The computational capability of modern supercomputers, matched with the data handling abilities of the Hadoop framework, when done efficiently, creates a best of both worlds opportunity. This pairing is happening as traditional high performance computing (HPC) struggles with unprecedented volumes of data that are not always well suited for HPC architectures–and as the Hadoop ecosystem enters a golden age of maturity.
There have been numerous attempts on the systems software side to create tools that make using both HPC and data-intensive applications work well on the same cluster, but it is still early days on that front. Hadoop and HPC, while tied together with the thread of some common needs, are not exactly peas in a pod. The distinct architectural differences between the two creates big challenges when it comes to integrating the use of both on the same cluster resource.

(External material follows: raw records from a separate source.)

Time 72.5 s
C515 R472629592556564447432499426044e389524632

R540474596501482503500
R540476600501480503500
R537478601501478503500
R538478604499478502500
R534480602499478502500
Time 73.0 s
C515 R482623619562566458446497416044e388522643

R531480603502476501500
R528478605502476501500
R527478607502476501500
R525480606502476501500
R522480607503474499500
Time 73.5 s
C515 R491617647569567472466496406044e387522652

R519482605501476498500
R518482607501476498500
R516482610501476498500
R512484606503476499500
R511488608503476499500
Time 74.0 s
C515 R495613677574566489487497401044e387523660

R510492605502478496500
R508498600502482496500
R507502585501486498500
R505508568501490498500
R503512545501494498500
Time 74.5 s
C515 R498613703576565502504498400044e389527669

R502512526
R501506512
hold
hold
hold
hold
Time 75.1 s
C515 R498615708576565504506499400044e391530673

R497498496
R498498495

In other words, to provide the ability for HPC centers to use Hadoop without setting up a separate cluster (and incurring separate acquisition and management overhead) takes some special blending of what both architectures offer. This, according to a team at HPC Wales, is something that can be done efficiently by building up a YARN-based cluster that can manage both traditional HPC and “big data” workloads.

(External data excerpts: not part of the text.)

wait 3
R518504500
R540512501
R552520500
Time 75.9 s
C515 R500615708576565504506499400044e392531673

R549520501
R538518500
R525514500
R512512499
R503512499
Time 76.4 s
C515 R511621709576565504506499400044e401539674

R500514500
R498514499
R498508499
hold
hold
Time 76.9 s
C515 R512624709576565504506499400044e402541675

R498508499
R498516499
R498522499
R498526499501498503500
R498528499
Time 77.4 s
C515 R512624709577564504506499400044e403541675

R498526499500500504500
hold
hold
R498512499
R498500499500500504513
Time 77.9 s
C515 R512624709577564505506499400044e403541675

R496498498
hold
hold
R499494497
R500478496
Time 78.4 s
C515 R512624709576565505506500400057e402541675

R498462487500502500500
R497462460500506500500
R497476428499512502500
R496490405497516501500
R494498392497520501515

“Hadoop and HPC workloads share common high-level goals—to ensure the optimal distribution of computation across all the available compute resources while minimizing the overhead caused by I/O,” the HPC Wales team says in a recent paper that outlines their approach and provides Terasort benchmark results to validate their strategy.As the group highlights in the graphic below, there are significant differences in how both HPC and data-intensive computing approaches address the need for high utilization of available compute.

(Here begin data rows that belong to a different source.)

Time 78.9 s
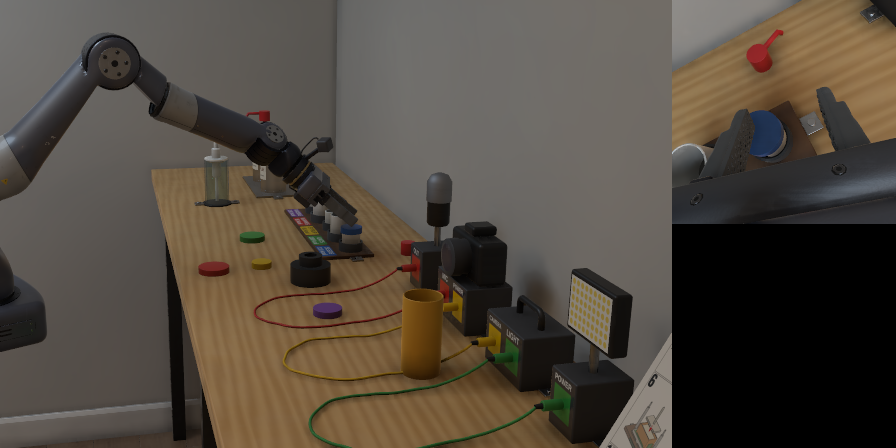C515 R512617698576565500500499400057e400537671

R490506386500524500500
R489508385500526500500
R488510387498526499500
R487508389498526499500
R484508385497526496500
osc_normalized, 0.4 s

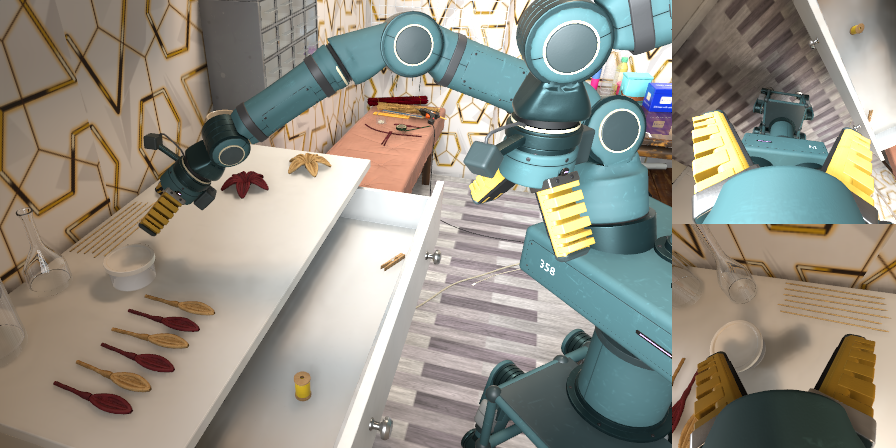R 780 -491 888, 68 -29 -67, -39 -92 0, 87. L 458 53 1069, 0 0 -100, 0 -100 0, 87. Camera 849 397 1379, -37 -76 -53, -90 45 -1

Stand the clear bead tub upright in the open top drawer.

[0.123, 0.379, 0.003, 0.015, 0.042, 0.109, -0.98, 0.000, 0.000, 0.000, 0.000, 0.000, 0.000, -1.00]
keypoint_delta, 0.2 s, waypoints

Even though there are common performance and capability goals for HPC and data-intensive jobs, the way HPC and Hadoop achieve these ends is quite different, with HPC focusing on the use of both hardware and interconnects and Hadoop’s reliance on its internal file system (HDFS and other variants) and the way it operates on the data.
With this in mind, the team had to balance the needs of both HPC and data-intensive applications and leverage or diminish the features of both HPC and Hadoop frameworks accordingly, depending on workload. The ultimate unified platform they build includes the expected data-intensive tools (Hive, MongoDB, Pig, Hive, etc.) that work seamlessly when stitched together with YARN. These can then be hooked into traditional HPC applications that use things outside the typical big data set, including MP, OpenMP, and CUDA. For this platform, and in harmony with the YARN work, the management is handled with IBM Platform LSF. It is notable as well that the backend file system of choice on the team’s cluster is Lustre.
Ultimately, the scalability of the dataset was as good as they expected, but the bottleneck cropped up around I/O performance that the team says can be tuned by refining key parameters inside both Lustre and the Infiniband network. The performance, according to HPC Wales, was “modest” and while a good base for future efforts, they also need to target how they are using containers for some of the HPC workloads as well as expanding the APIs for users to tap into various capabilities in the system.
HPC Wales is home to the UK’s largest general purpose supercomputing source. With around 17,000 cores available for research and industry on the Fujitsu SynfiniWay systems and many hundreds of users, it is critical for the center to be able to support expanding application areas. Among these is certainly the broad class of data-intensive applications, something the HPC Wales intends to push in their continued development of pushing HPC and Hadoop together with the existing research and benchmarking efforts.